The target is and always will be the single most important piece of information that a golfer can think of prior to playing a shot. The target can be the hole, a spot on the green, a slope on the fairway, a tree, or any other distinguishable marking of the golf course. The important thing is to select a precise target and remain fully committed to it throughout the duration of the swing. Playing to one’s true potential requires the physical golf swing to be a subconscious reaction to a mental image of the target.

When people learn to type, they begin by visually scanning the keyboard and finger pecking each key. As they begin to remember the placement of the keys, their keystrokes become faster. Eventually, they will develop a mental map of the keyboard so that the physical keystrokes are no longer a function of the conscious mind, but that of the subconscious mind. As their mental map of the keyboard becomes more and more clear, their physical keystrokes become fast and effortless.
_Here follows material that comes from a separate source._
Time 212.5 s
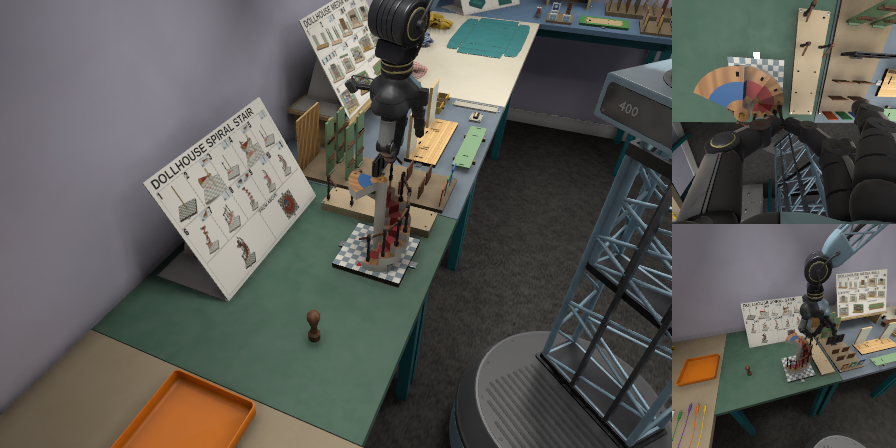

Similarly, people learning to play the guitar begin by learning the location of the strings and then the physical placement of the fingers. Eventually they will have memorized the strings, the placement of the fingers and enough notes to play an entire song. At this point, the physical movements are a function of the subconscious mind and do not require additional thought. People learning to play golf rarely take their golf swing to the point where it becomes a function of the subconscious mind. Instead, they consciously work on swing mechanics and remain forever frustrated with the game.

In most sports, athletes look at their target while performing their specific skill. For instance, baseball players look at their teammate while throwing the ball. Basketball players look at the hoop while shooting. Quarterbacks hypothesize and look at a spot where the receiver should be at the time that the football arrives at its destination. Field-goal kickers and soccer players are similar to golfers in that they look at the ball while maintaining a mental image of the target. In all of these scenarios, the physical motion is a subconscious action to the intention of sending the ball to the target.

Driving and full shots

Select a target in the fairway or on the green at which you plan to land your ball. If you are not able to identify with a spot on the ground, select a tree, edge of a bunker or any other identifiable target.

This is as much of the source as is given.